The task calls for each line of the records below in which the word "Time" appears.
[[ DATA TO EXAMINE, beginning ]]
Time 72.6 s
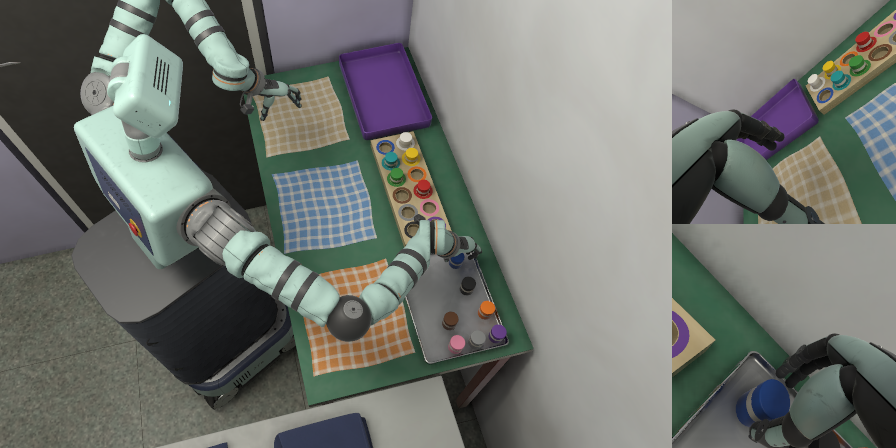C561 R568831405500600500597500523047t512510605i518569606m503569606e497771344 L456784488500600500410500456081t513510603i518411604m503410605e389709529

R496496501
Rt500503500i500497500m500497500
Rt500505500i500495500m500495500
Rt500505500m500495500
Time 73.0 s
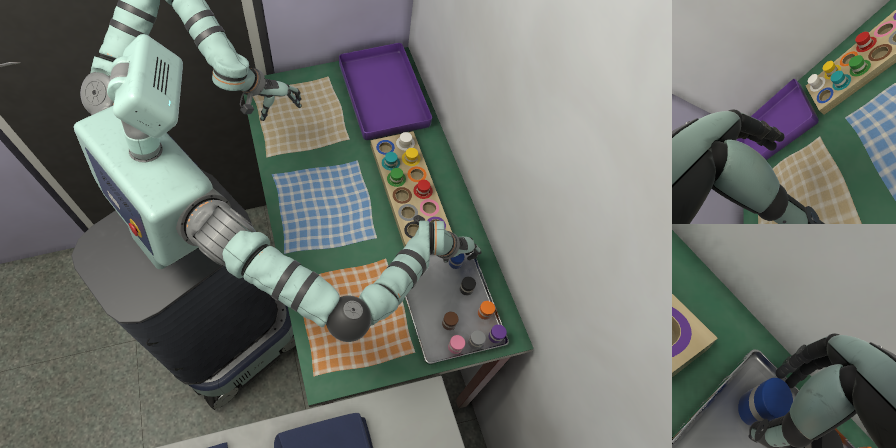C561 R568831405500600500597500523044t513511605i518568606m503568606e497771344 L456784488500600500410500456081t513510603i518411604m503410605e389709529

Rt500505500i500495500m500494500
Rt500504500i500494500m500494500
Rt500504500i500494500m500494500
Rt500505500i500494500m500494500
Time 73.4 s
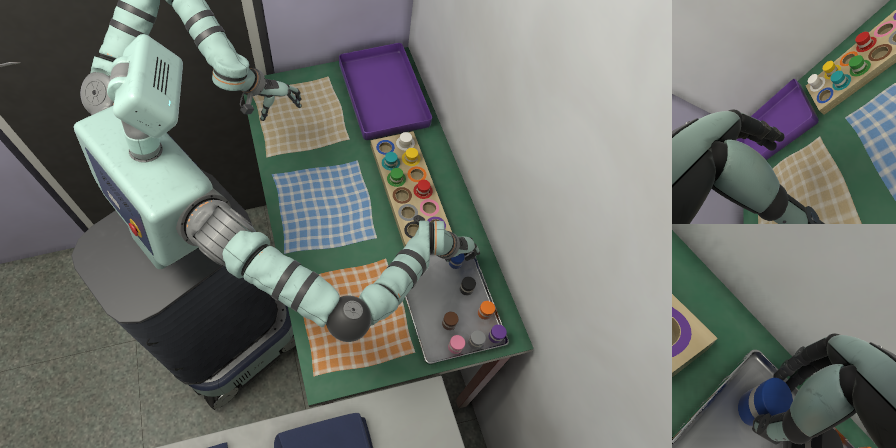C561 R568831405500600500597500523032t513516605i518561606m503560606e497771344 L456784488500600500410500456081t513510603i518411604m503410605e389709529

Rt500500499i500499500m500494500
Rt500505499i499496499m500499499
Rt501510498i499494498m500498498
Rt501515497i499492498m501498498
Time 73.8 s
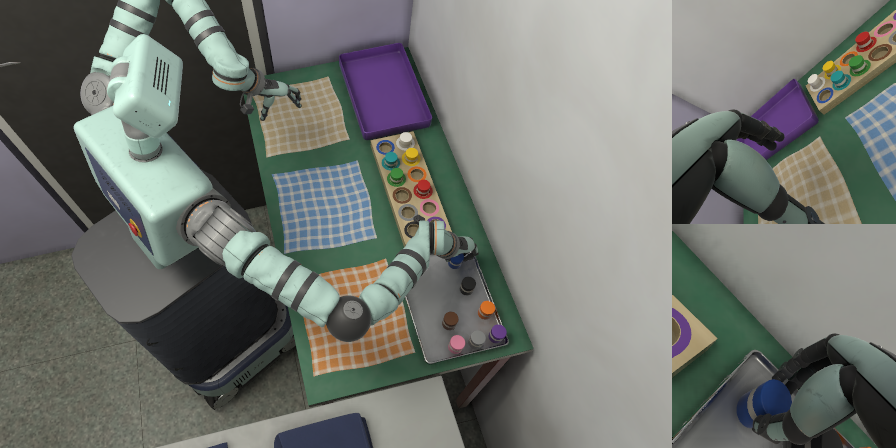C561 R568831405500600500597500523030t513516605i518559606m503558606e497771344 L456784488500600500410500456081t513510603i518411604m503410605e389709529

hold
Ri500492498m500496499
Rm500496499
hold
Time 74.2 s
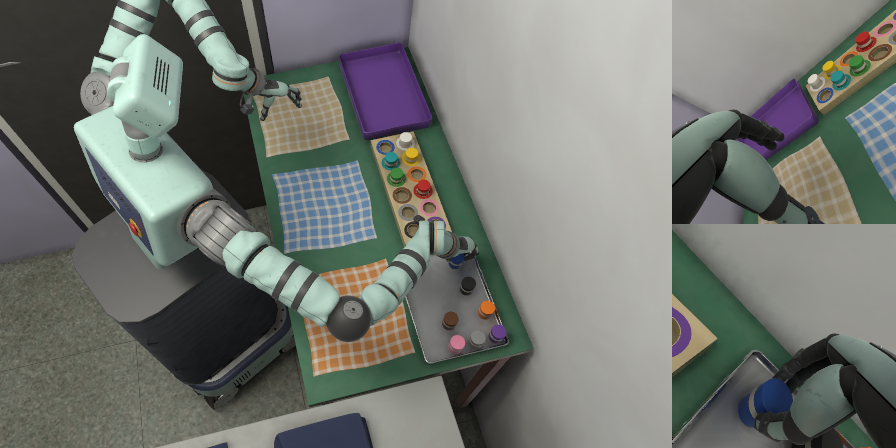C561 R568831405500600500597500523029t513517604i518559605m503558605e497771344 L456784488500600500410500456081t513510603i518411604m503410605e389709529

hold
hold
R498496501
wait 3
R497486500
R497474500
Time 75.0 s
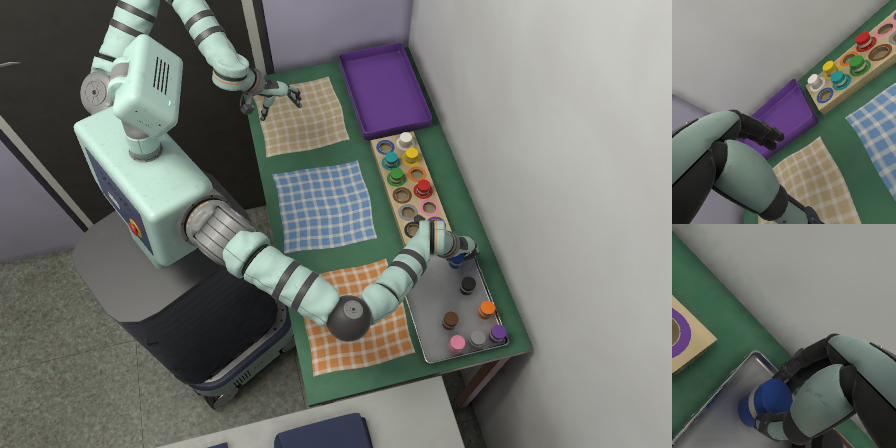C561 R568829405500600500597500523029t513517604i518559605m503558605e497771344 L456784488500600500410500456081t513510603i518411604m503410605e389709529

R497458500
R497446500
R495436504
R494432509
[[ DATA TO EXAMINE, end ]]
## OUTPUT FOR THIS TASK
Time 72.6 s
Time 73.0 s
Time 73.4 s
Time 73.8 s
Time 74.2 s
Time 75.0 s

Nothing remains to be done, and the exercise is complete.